I am developing a web application based on Struts2, Spring and Hibernate. We are using spring security for authentication control, ssl etc.
Now, I need to secure the application against what I think is called url hacking. For instance, if the customer with customerId 1 is logged in and viewing his profile, the following http get variable will be visible in the address field: customerId=1. I need to prevent a customer from being able to set customerId=2 and see the profile of another customer.
How is this best achieved?
I've so far looked at Spring Security's Access Control List functionality and thought of the possibility to implement a Struts interceptor to check an action's customerId, but I'm not sure if either of these options is the way to go.
I'm not sure I made myself clear here. We are not displaying the id of the user that is logged in, this id is stored in a session.
Let me give another example. Each customer has a number of orders. When a customer is viewing an order, the orderId is visible in the url. This is the id I don't want a customer to be able to tamper with. If a customer changes the orderId to an id of an order belonging to another customer, access should be denied.
Do you advise against displaying this id in the url as well? [ November 06, 2008: Message edited by: P-O Vallin ]
Joined: Mar 22, 2005
Yes, by "user-visible" I meant the URL (as well as form fields, hidden or not). A better phrase would be "anything that's round-tripped from the server to the client, and then back to the server". That's susceptible to tampering, and someone WILL do it.
Ulf Dittmer wrote:Yes, by "user-visible" I meant the URL (as well as form fields, hidden or not). A better phrase would be "anything that's round-tripped from the server to the client, and then back to the server". That's susceptible to tampering, and someone WILL do it.
What @ulf said.
Never trust the client software. Never ever! Perhaps you are talking to a browser, or perhaps you are talking to a program that a bad guy wrote that pretends to be a browser.
A bit late into the discussion but hope to get some feedback on my thoughs. Thanks in advance.
Similar issue again.
In a web application, when a user visits a students list page, the screen shows list of student names with hyperlinks. Only those student names are shown which the user is allowed to see. When user clicks on the hyperlink, a new window opens showing the details of the user. The child window's address bar shows the url as follows.
The problem is that the user could change the value of parameter studentID and get the details of some other student which he/she is not eligible to see (hence not shown in the previous list screen).
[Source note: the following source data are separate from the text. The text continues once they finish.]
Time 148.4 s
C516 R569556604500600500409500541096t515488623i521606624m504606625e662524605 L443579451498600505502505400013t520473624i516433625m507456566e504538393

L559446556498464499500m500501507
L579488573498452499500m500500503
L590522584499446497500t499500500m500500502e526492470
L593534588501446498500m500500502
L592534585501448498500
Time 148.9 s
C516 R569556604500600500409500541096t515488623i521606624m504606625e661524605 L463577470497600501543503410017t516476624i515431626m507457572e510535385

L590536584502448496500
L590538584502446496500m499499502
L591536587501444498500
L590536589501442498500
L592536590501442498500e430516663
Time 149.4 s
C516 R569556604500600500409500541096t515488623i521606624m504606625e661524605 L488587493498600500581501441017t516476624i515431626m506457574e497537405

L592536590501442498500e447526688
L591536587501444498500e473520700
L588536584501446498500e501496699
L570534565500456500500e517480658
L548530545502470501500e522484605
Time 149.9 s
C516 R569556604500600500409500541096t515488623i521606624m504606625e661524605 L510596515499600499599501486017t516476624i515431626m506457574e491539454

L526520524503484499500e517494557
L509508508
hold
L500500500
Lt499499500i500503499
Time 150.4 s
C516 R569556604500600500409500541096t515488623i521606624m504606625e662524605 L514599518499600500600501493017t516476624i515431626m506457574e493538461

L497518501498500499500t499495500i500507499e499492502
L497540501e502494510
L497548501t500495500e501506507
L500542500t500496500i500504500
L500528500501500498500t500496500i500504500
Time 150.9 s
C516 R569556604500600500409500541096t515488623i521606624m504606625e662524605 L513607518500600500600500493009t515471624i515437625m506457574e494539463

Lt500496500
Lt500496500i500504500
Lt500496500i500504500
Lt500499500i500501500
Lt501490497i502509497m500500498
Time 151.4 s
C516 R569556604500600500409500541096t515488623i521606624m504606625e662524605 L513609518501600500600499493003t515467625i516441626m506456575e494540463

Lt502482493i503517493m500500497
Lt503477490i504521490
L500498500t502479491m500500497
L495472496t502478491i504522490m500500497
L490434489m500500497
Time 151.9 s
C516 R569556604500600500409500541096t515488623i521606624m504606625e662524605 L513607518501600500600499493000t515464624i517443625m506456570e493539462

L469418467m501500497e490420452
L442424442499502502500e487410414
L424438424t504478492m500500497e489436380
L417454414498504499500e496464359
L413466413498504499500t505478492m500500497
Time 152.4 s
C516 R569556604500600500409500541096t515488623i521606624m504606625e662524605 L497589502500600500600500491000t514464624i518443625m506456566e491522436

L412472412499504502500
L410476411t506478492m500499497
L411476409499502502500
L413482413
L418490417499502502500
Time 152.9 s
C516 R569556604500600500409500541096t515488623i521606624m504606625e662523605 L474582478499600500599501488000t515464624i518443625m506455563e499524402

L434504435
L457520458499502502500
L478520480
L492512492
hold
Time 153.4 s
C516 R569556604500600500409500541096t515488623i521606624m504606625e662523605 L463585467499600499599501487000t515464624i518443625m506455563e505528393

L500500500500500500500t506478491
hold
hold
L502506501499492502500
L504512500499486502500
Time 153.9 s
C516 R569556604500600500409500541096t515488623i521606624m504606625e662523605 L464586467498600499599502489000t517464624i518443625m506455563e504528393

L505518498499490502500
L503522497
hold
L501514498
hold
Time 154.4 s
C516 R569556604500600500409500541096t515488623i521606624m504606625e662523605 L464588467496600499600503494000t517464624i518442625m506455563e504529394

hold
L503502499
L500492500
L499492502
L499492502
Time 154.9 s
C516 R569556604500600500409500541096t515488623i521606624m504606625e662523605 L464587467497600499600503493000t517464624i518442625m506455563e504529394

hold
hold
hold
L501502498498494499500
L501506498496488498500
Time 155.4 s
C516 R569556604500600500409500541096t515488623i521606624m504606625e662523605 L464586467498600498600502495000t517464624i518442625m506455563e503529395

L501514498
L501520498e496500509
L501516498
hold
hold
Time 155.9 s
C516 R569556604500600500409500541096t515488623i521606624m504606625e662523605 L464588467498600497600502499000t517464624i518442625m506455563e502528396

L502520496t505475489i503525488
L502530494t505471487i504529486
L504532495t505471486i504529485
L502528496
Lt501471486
This is a security issue - url manipulation.
I could think of some the ways we could prevent this.
a. Hide the address bar in the child screen.
b. Change the query which fetches the student details to include a clause which checks the eligibility of the logged in user.
c. Put the student IDs fetched in the previous list screen in session and make sure the details are shown only for those student IDs.
d. Do not pass studentID in the url parameter. Post it.
Are there any other ways? Which of these is a better way and why?
When you get the request, lookup the nonce in the hashmap, get the key
Joined: Oct 23, 2000
Thanks Pat. Agreed.
But what if I have lots of code already written which is passing the parameters in url similar to what I mentioned. While it is true that the code has to be re-written to do the nonce thing you suggested, in the short term, wouldn't url hiding or using 'POST' method (because I think these can possibly be done easily compared to nonce stuff and remove the 'user-visible' part) make misusing the urls atleast slightly more difficult? If so, then we could buy some time and do the right fix in the days/months to some. Any thoughts on this?
Install httpfox into your firefox, turn it on, and look at what you can see. Its amazing.
It might even help the boss understand.
Joined: Mar 22, 2005
Milind Mahajan wrote:But what if I have lots of code already written which is passing the parameters in url similar to what I mentioned.
You'll have to check on the server side if the user that's logged in actually has the privileges to see the information they're requesting (in other words, somehow you need to check the studentID against the list of IDs this user is allowed to see). Yes, it seems like double work. No, you can't avoid it.
Joined: Oct 23, 2000
This is pretty much what I am doing now - similar to my options b and c in the initial post.